Microsoft was the first big tech company to call for facial recognition laws back in 2018, and has been the most visible in state house and city hall hearings. It says it opposes use of facial recognition for mass surveillance, racial profiling or other violations of basic human rights and freedoms.

"We need to use this moment to pursue a strong national law to govern facial recognition that is grounded in the protection of human rights," said Microsoft president Brad Smith at The Post event Thursday. "If all the responsible companies in the country cede this market to those that are not prepared to take a stand, we won't necessarily serve the national interest or the lives of the black and African American people."

But the company's legislative stance so far has boiled down to: Put some rules in place, sure - but not a moratorium on it.

The devil is in the details. In Washington state, Microsoft supported facial recognition legislation - sponsored by Microsoft employee State Sen. Joe Nguyen - that outlines some of how the government can use the tech, and requires agencies to produce accountability reports. And it addresses accuracy concerns by saying government agencies can only use the tech if it comes from a developer that makes its software available for testing.

But opponents said the Washington law comes with too few limits and enforcement measures. "Agencies may use face surveillance without any restrictions to surveil entire crowds at football stadiums, places of worship, or on public street corners, chilling people's constitutionally protected rights and civil liberties," said the ACLU of Washington.

Microsoft's announcement this week that it is wouldn't sell to police until there is a federal law "should feel like winning but it feels more like a thinly veiled threat," said Liz O'Sullivan, the technology director of the Surveillance Technology Oversight Project. The Washington law, she said, would be a bad model for Congress.

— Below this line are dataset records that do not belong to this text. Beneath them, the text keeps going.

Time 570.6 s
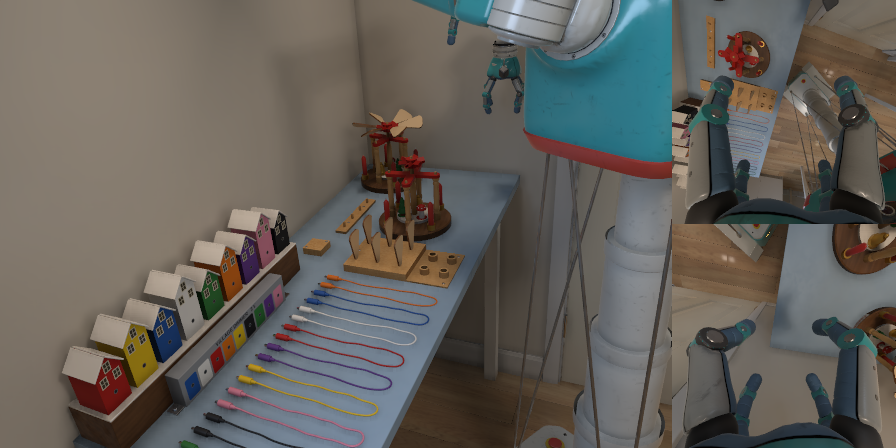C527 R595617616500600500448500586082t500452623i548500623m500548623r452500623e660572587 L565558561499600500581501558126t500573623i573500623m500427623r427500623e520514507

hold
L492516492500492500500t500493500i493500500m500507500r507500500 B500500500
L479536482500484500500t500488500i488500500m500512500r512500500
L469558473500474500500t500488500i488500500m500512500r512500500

"They're seeding the conversations around facial recognition regulation in a number of states by lobbying for bills that might look to a lot of people like they've got really strict protections. But then, if you actually look at them, they don't really actually regulate the technology much as it's used," said Jameson Spivack, a policy associate at Georgetown Law School's Center on Privacy & Technology. "It's their way of getting ahead of the opposition and co-opting the movement."

Amazon, which didn't reply to my requests for comment, has said less in public about its legislative goals, aside from calling for federal privacy and facial-recogntion legislation. One pressing issue for any national legislation is whether it would overrule state and local laws that might be more strict.

"Legislatures and activists and civil rights groups are already leading on this issue," said Matt Cagle, Technology and Civil Liberties attorney for the ACLU of Northern California. "We just hope that companies like Microsoft see that and stand with us rather than against us."